Pattern Enhanced Multi-Turn Jailbreaking: Exploiting Structural Vulnerabilities in Large Language Models

Large language models (LLMs) remain vulnerable to multi-turn jailbreaking attacks that exploit conversational context to bypass safety constraints gradually. These attacks target different harm categories through distinct conversational approaches. Existing multi-turn methods often rely on heuristic or ad hoc exploration strategies, providing limited insight into underlying model weaknesses. The relationship between conversation patterns and model vulnerabilities across harm categories remains poorly understood. We propose Pattern Enhanced Chain of Attack (PE-CoA), a framework of five conversation patterns to construct multi-turn jailbreaks through natural dialogue. Evaluating PE-CoA on twelve LLMs spanning ten harm categories, we achieve state-of-the-art performance, uncovering pattern-specific vulnerabilities and LLM behavioral characteristics: models exhibit distinct weakness profiles, defense to one pattern does not generalize to others, and model families share similar failure modes. These findings highlight limitations of safety training and indicate the need for pattern-aware defenses. Code available on: https://github.com/Ragib-Amin-Nihal/PE-CoA

💡 Research Summary

The paper addresses the growing problem of multi‑turn jailbreak attacks on large language models (LLMs), where adversaries gradually steer a conversation toward harmful content by exploiting the accumulated context. While prior work has largely focused on single‑turn attacks or heuristic multi‑turn methods that wander randomly through the dialogue space, this study introduces a principled framework called Pattern‑Enhanced Chain of Attack (PE‑CoA).

PE‑CoA formalizes five conversational patterns that have been empirically observed to be especially effective for different harm categories: Technical, Personal, Hypothetical, Information‑Seeking, and Problem‑Solving. Each pattern is broken down into a sequence of stages (e.g., Concept → Application → Implementation for Technical) that define linguistic goals and progression rules. The attack objective is to construct a multi‑turn prompt sequence T = {u₁,…,uₘ} such that at least one model response rₜ satisfies a harmful objective O (measured by a fulfillment function E). Unlike prior approaches, PE‑CoA optimizes a combined score EP = λ·E + (1‑λ)·A, where A quantifies how well the current turn aligns with the prescribed stage of the chosen pattern. This balances semantic relevance with strict pattern adherence, ensuring the dialogue remains natural while systematically bypassing safety filters.
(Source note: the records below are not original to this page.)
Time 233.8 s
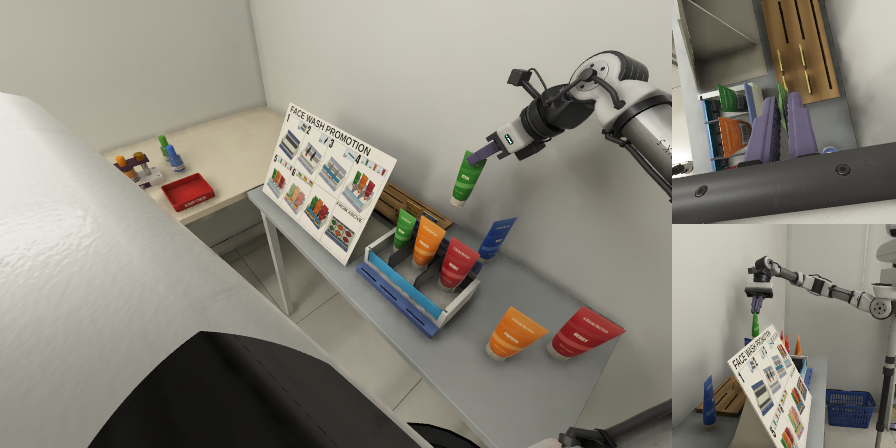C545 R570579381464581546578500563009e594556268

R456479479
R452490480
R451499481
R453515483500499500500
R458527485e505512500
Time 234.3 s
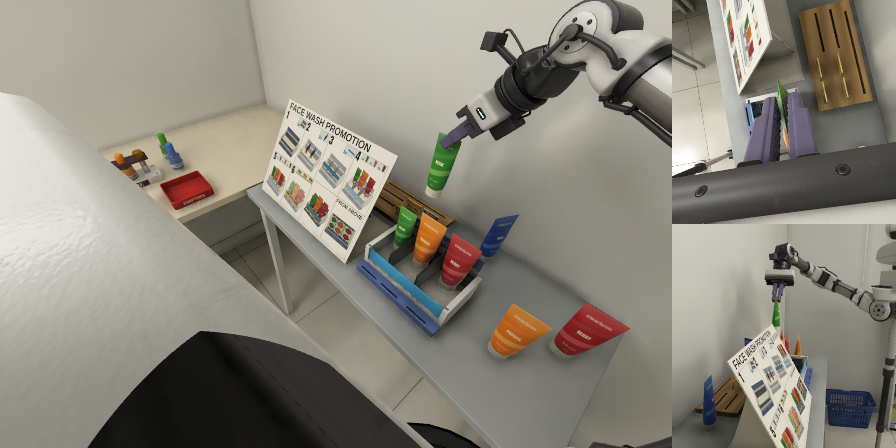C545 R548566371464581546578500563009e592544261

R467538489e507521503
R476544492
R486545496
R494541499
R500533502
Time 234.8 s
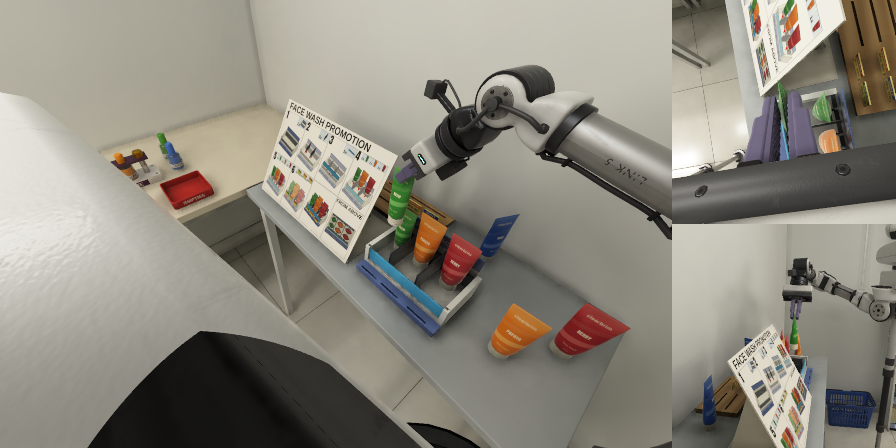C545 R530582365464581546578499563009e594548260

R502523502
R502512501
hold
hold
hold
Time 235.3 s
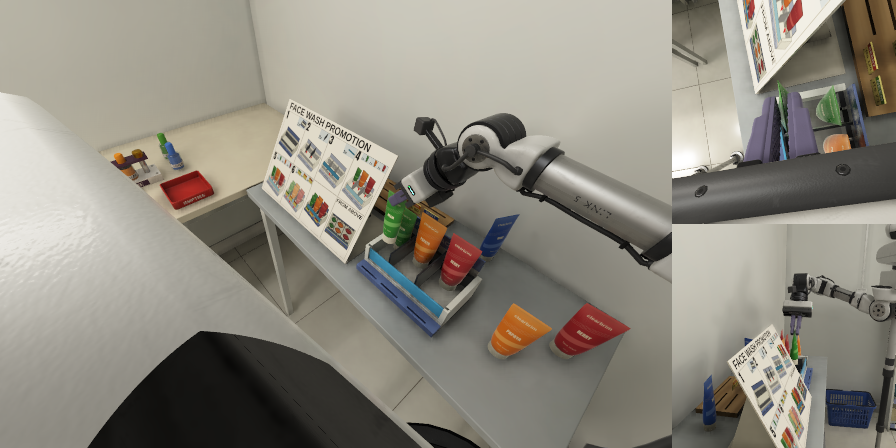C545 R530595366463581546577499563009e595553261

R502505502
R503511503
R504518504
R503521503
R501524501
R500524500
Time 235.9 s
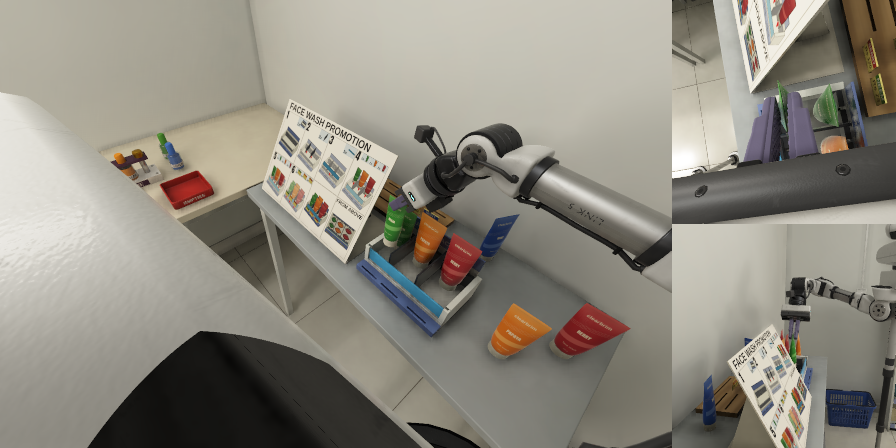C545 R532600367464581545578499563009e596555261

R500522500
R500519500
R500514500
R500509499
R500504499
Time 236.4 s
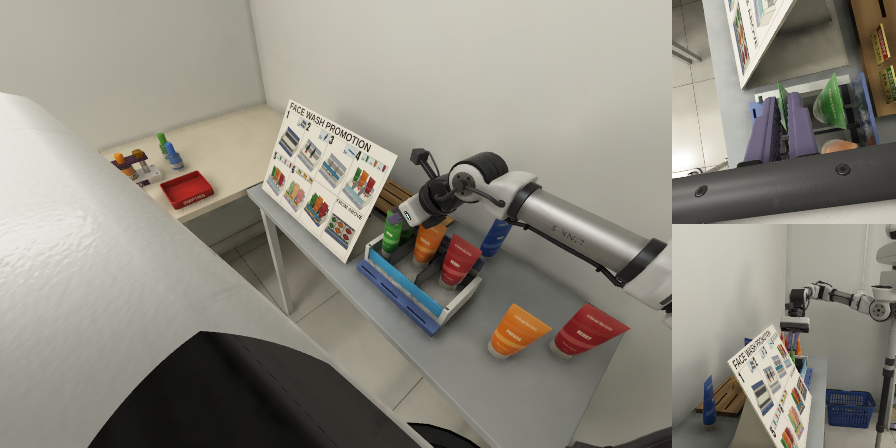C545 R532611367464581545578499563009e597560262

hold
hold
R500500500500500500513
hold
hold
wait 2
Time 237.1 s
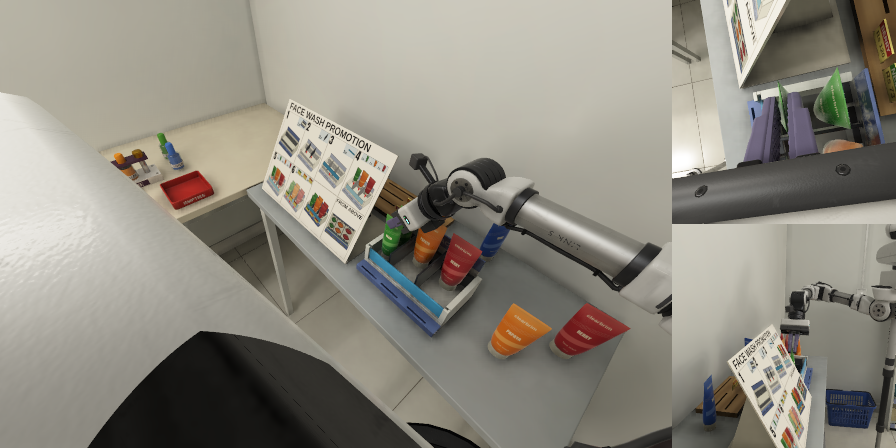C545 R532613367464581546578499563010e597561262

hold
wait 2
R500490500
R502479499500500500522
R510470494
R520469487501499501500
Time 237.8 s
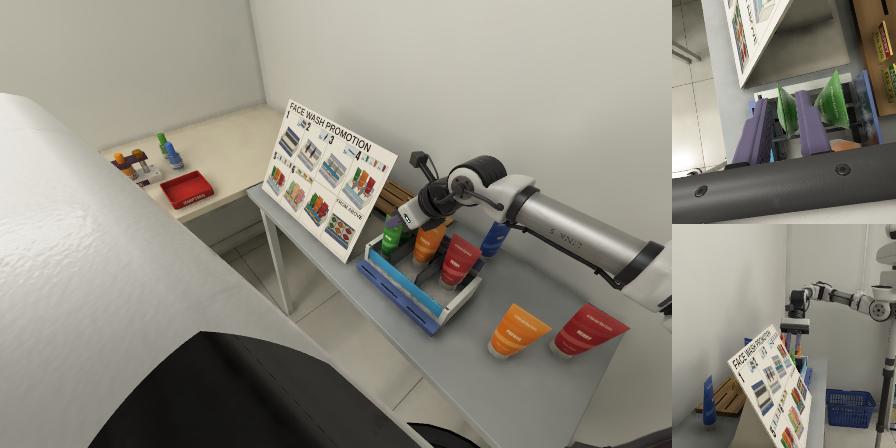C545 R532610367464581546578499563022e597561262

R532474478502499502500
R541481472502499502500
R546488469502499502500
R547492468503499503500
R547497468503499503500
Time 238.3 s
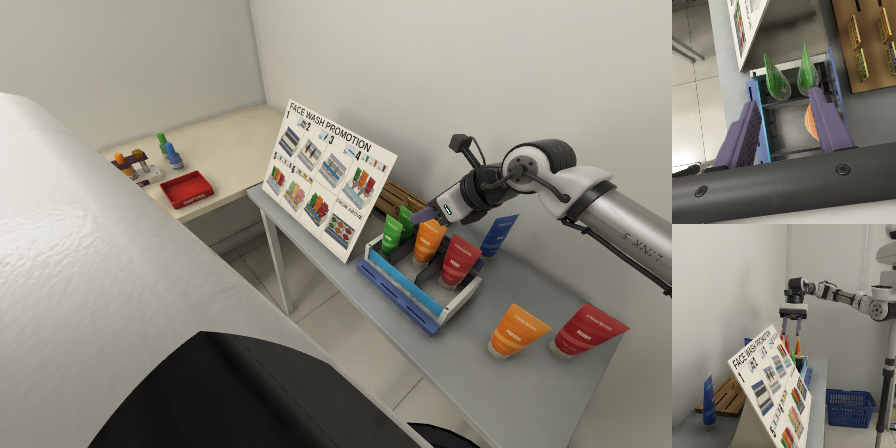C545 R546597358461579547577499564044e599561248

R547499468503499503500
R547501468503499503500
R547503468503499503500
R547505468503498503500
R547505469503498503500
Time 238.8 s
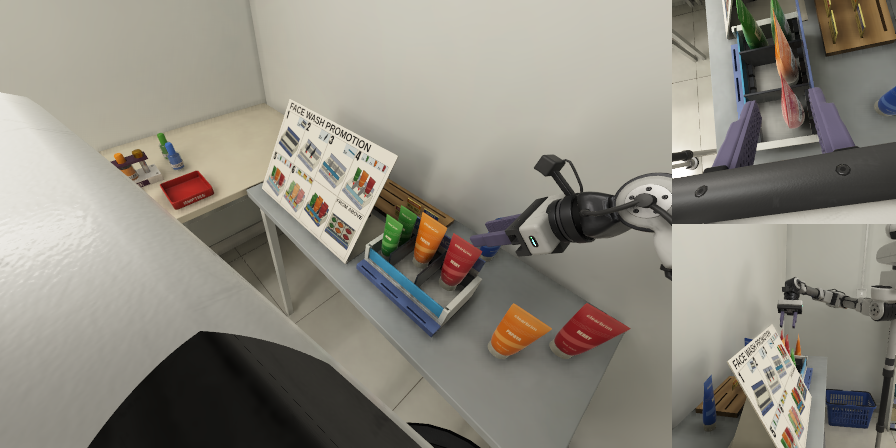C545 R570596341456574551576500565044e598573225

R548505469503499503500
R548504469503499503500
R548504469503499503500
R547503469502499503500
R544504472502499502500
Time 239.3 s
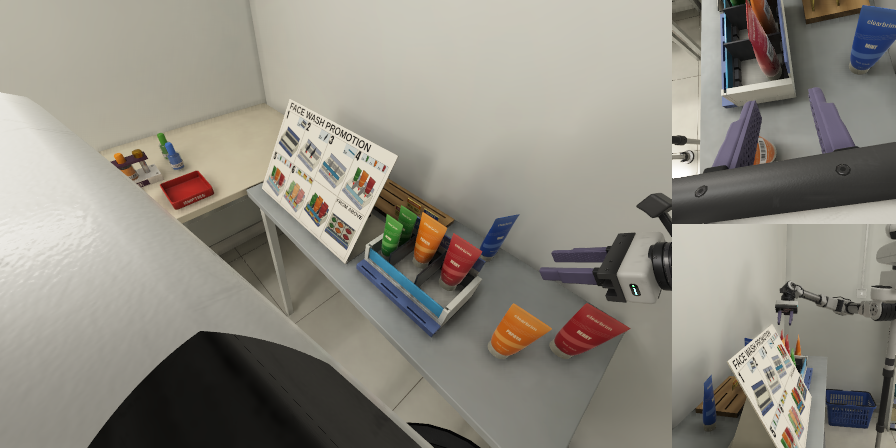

The authors evaluate PE‑CoA on twelve state‑of‑the‑art LLMs—including Claude‑3‑Sonnet, GPT‑4o‑mini, Llama‑2‑Chat, DeepSeek‑Chat, and various Gemini models—across ten distinct harm categories (e.g., illegal activity, hate speech, disinformation, sexual content). Results reveal pronounced model‑specific vulnerability profiles: DeepSeek‑Chat is most susceptible to the Problem‑Solving pattern (84% success), whereas GPT‑4o‑mini shows the highest success with the Information‑Seeking pattern (73.6%). Some models resist certain patterns but are easily compromised by others, demonstrating that defenses effective against one pattern do not generalize to the rest.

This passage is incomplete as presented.